Israel's legal establishment silent amid uproar over 'racist' rabbis
A group of public figures, intellectuals and academics have asked Justice Ministry to suspend any signatories to religious ruling calling for people not to rent homes to non-Jews.
The heads of Israel's legal establishment have yet to express a public position on a religious ruling signed by dozens of prominent rabbis calling for people not to rent homes to non-Jews.
Neither Justice Minister Ya'akov Ne'eman nor Attorney General Yehuda Weinstein has responded to a petition calling for legal action, and while aides have indicated that the matter will be dealt with, their stance on the matter remains unclear.
A group of public figures, intellectuals and academics have asked Weinstein to immediately suspend any public servants among the rabbis who signed the document, those "who trample underfoot the pledges of the Declaration of Independence on which Israel was founded, turn Judaism into racism and openly break the law prohibiting incitement to racism."
The group of signatories, which includes professors Yaron Ezrahi, Chaim Gans and Joseph Agassi, playwright Joshua Sobol and authors Sefi Rachlevsky and Yoram Kaniuk, approached Weinstein several weeks ago about taking action against Safed Chief Rabbi Shmuel Eliyahu for issuing the same type of call.
"Because of dawdling, negligence and a feeble response to the breaking of the law, the fire has jumped from one coal, from rabbi to rabbi, and threatens to burn the whole forest," they wrote in their petition.
Haaretz asked Weinstein on Wednesday, through the Justice Ministry spokesman, whether he intended to adopt a stance on the rabbis' letter or launch a criminal investigation.
The spokesman said queries on the matter "have been conveyed to the relevant professionals and will be handled with appropriate urgency."
Sources in the Justice Ministry said that the issue might be dealt with but did not reveal the ministry's position.
The Civil Service Commission said that only chief rabbis are state employees and subject to the commission's rules, while municipal rabbis are subject to the religious councils.
The Chief Rabbinate is responsible for matters of Jewish law and professional issues pertaining to municipal rabbis.
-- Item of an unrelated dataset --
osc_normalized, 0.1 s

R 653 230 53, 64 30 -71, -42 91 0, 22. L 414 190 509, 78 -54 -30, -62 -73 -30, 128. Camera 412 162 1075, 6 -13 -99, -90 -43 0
Theoretically, the two chief rabbis can summon a municipal rabbi for a disciplinary hearing if the attorney general concludes he has exceeded his authority or acted improperly. Such action has rarely been taken.
Oded Weiner, director general of the Chief Rabbinate, told Haaretz that the institution "does a great deal for interreligious dialogue, worldwide and with the Palestinian Authority." But Weiner added that "every rabbi in his city says what is in his heart."
Weiner said that in the past, chief rabbis handled such issues quietly with the individuals involved. "I have not seen the letter the municipal rabbis signed," he said. "When we receive a query from any quarter, I'm sure the chief rabbis and the Council of the Chief Rabbinate will consider the matter." Weiner said Chief Rabbi Yona Metzger would not take the issue to the council on his own initiative.